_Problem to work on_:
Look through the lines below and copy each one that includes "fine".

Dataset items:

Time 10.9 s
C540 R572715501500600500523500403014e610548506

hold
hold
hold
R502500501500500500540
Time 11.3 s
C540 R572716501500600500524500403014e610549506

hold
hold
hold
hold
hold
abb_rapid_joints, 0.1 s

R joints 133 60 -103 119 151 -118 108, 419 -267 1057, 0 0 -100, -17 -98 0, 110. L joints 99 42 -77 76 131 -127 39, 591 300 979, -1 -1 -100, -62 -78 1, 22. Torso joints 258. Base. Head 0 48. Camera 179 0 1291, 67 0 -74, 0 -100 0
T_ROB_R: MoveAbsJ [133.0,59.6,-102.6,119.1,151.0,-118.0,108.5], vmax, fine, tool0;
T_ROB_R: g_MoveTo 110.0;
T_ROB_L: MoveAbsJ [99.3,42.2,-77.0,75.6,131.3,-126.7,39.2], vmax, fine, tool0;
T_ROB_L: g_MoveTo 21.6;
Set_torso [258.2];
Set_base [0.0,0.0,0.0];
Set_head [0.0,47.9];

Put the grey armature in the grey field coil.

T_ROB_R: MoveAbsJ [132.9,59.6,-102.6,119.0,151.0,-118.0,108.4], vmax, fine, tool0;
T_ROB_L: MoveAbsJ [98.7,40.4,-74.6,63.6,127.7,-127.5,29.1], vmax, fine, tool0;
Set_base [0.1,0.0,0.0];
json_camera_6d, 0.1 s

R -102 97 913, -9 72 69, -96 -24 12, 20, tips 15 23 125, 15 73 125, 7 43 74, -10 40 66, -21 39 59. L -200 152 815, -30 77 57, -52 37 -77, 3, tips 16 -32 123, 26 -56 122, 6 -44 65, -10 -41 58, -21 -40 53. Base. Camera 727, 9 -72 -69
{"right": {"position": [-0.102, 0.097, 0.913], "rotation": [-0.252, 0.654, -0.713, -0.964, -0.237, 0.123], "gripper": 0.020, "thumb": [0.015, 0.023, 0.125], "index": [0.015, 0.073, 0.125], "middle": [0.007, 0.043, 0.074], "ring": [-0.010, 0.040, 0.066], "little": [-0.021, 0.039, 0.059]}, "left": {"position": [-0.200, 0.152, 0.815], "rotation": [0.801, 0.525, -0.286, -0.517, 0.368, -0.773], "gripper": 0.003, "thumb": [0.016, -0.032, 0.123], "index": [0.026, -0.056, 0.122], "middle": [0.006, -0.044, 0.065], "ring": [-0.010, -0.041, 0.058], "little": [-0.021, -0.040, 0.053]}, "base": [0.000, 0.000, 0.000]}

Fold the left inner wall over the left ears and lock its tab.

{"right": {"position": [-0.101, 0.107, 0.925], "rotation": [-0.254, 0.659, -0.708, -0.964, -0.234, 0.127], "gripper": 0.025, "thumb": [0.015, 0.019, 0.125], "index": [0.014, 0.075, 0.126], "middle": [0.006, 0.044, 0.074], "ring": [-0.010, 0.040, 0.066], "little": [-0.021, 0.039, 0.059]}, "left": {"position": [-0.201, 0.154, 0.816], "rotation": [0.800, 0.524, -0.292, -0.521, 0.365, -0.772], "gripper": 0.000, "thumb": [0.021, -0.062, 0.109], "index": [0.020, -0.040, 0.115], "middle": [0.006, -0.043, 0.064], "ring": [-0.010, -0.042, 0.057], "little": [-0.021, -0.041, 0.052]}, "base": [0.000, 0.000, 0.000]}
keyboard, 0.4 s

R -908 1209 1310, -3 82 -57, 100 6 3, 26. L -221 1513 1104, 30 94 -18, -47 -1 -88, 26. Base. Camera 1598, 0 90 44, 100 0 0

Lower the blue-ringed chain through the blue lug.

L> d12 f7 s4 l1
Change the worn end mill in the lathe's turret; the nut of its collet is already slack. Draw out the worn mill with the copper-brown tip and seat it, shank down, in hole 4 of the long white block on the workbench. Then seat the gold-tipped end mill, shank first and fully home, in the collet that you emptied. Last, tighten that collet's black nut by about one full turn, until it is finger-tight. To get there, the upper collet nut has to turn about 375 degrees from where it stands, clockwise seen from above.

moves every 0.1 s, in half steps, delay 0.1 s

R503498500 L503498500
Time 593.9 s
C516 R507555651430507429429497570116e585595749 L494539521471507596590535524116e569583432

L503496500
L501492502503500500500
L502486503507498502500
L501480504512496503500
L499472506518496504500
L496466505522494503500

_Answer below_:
T_ROB_R: MoveAbsJ [133.0,59.6,-102.6,119.1,151.0,-118.0,108.5], vmax, fine, tool0;
T_ROB_L: MoveAbsJ [99.3,42.2,-77.0,75.6,131.3,-126.7,39.2], vmax, fine, tool0;
T_ROB_R: MoveAbsJ [132.9,59.6,-102.6,119.0,151.0,-118.0,108.4], vmax, fine, tool0;
T_ROB_L: MoveAbsJ [98.7,40.4,-74.6,63.6,127.7,-127.5,29.1], vmax, fine, tool0;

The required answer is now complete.